Now that I have Git data streaming into HDFS via Flume, I decided to tackle a question I always find interesting: how isolated are Git commits? In other words, does a typical Git commit touch only one part of a repository, or does it touch files in several parts of the code? If you work in a component based architecture then you’ll recognize the value of detecting cross-component activity.

I decided to use Pig to analyze the data, and started by ingesting data with HCat.
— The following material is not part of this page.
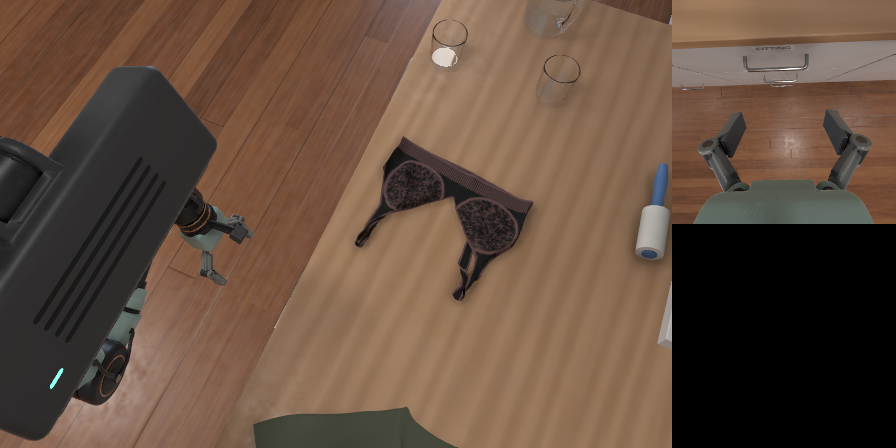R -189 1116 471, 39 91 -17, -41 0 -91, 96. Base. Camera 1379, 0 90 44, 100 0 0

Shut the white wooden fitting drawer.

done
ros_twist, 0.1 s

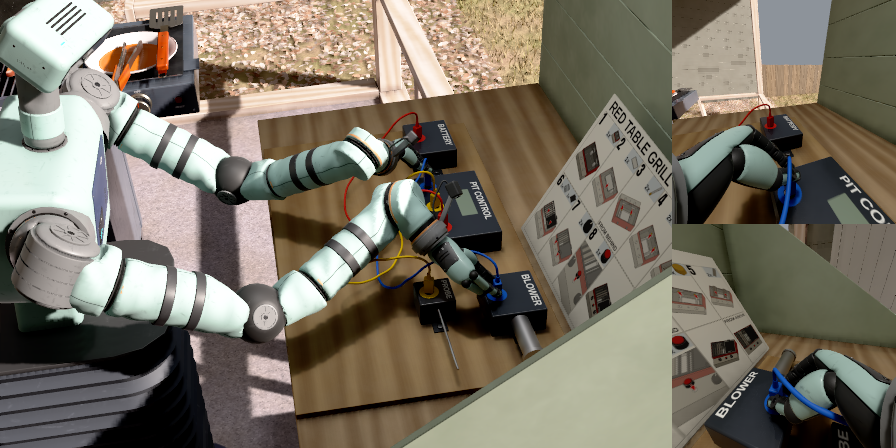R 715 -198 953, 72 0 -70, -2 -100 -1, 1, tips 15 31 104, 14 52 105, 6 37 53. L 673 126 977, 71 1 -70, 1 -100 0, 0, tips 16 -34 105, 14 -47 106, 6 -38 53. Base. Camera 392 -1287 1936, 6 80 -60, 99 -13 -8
hcat -e "CREATE TABLE GIT_LOGS(time STRING, author STRING, \
  repo_id STRING, action STRING, rev_type STRING, ref_type STRING, \
  ref_name STRING, old_rev STRING, new_rev STRING, blobs STRING, paths STRING) \

Now for the fun part – some Pig Latin! Actually detecting cross-component activity will vary depending on the structure of your code; that’s part of the reason why it’s so difficult to come up with a canned schema in advance. But for a simple example let’s say that I want to detect any commit that touches files in two component directories, modA and modB. The list of file paths contained in the commit is a comma delimited field, so some data manipulation is required if we’re to avoid too much regular expression fiddling.

-- load from hcat
raw = LOAD 'git_logs' using org.apache.hcatalog.pig.HCatLoader();

-- tuple, BAG{tuple,tuple}
-- new_rev, BAG{p1,p2}
bagged = FOREACH raw GENERATE new_rev, TOKENIZE(paths) as value;
DESCRIBE bagged;

-- tuple, tuple
-- tuple, tuple
-- new_rev, p1
-- new_rev, p2
bagflat = FOREACH bagged GENERATE $0, FLATTEN(value);
DESCRIBE bagflat;

-- create list that only has first path of interest
modA = FILTER bagflat by $1 matches '^modA/.*';

-- create list that only has second path of interest
modB = FILTER bagflat by $1 matches '^modB/.*';

-- So now we have lists of commits that hit each of the paths of interest.  Join them...
-- new_rev, p1, new_rev, p2
bothMods = JOIN modA by $0, modB by $0;
DESCRIBE bothMods;

-- join on new_rev
joined = JOIN raw by new_rev, bothMods by $0;
DESCRIBE joined;

-- now that we've joined, we have the rows of interest and can discard the extra fields from both_mods
final = FOREACH joined GENERATE $0, $1, $2, $3, $4, $5, $6, $7, $8, $9, $10;
DUMP final;

As the Pig script illustrates, I manipulated the data to obtain a new structure that had one row per file per commit. That made it easier to operate on the file path data; I made lists of commits that contained files in each path of interest, then used a couple of joins to isolate the commits that contain files in both paths. There are certainly other ways to get to the same result, but this method was simple and effective.

In A Picture

A simplified data flow diagram shows how data makes its way from a Git commit into HDFS and eventually out again in a report.

Data Flow

Data Flow

What Next?

This simple example shows some of the power of putting Git data into Hadoop. Without knowing in advance exactly what I wanted to do, I was able to capture some important Git data and manipulate it after the fact. Hadoop’s analysis tools make it easy to work with data that isn’t well structured in advance, and of course I could take advantage of Hadoop’s scalability to run my query on a data set of any size. In the future I could take advantage of data from other ALM tools or authentication systems to flesh out a more complete report. (The next interesting question on my mind is whether commits that span multiple components have a higher defect rate than normal and require more regression fixes.)

Using Hadoop for Git data mining may seem like overkill at first, but I like to have the flexibility and scalability of Hadoop at my fingertips in advance.